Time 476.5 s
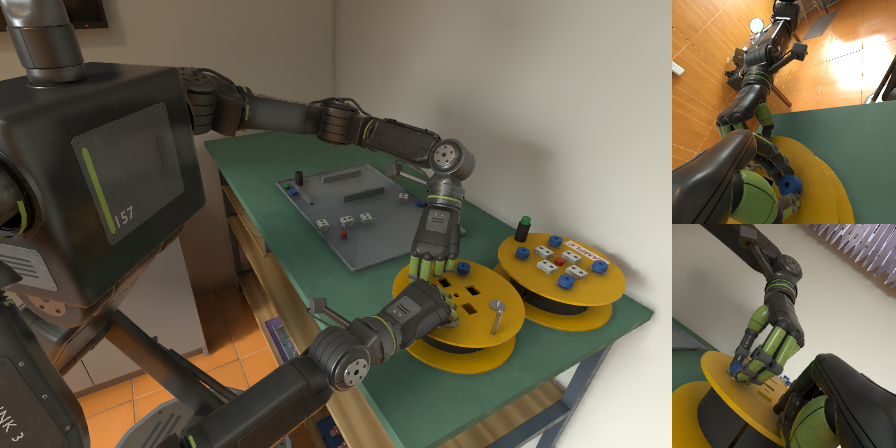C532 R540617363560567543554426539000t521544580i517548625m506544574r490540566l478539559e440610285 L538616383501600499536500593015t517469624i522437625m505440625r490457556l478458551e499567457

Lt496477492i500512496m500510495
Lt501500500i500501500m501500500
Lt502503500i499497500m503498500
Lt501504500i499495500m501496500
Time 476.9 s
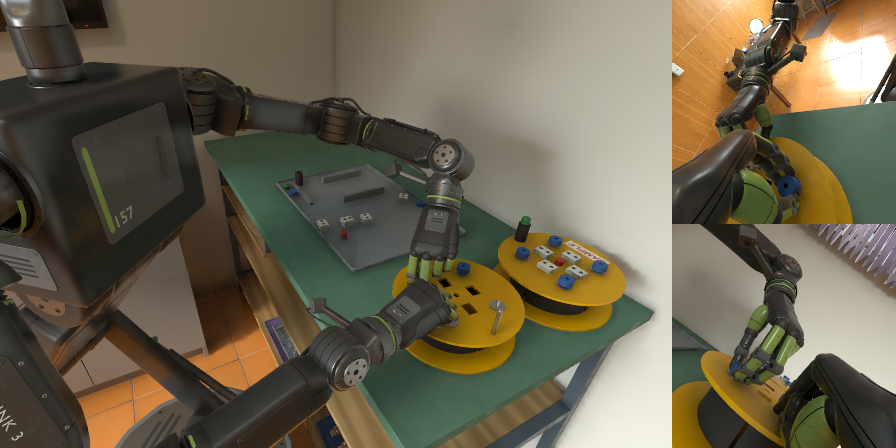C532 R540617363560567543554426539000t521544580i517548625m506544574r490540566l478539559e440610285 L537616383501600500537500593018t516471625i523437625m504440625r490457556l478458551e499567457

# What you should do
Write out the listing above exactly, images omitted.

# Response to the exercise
Time 476.5 s
C532 R540617363560567543554426539000t521544580i517548625m506544574r490540566l478539559e440610285 L538616383501600499536500593015t517469624i522437625m505440625r490457556l478458551e499567457

Lt496477492i500512496m500510495
Lt501500500i500501500m501500500
Lt502503500i499497500m503498500
Lt501504500i499495500m501496500
Time 476.9 s
C532 R540617363560567543554426539000t521544580i517548625m506544574r490540566l478539559e440610285 L537616383501600500537500593018t516471625i523437625m504440625r490457556l478458551e499567457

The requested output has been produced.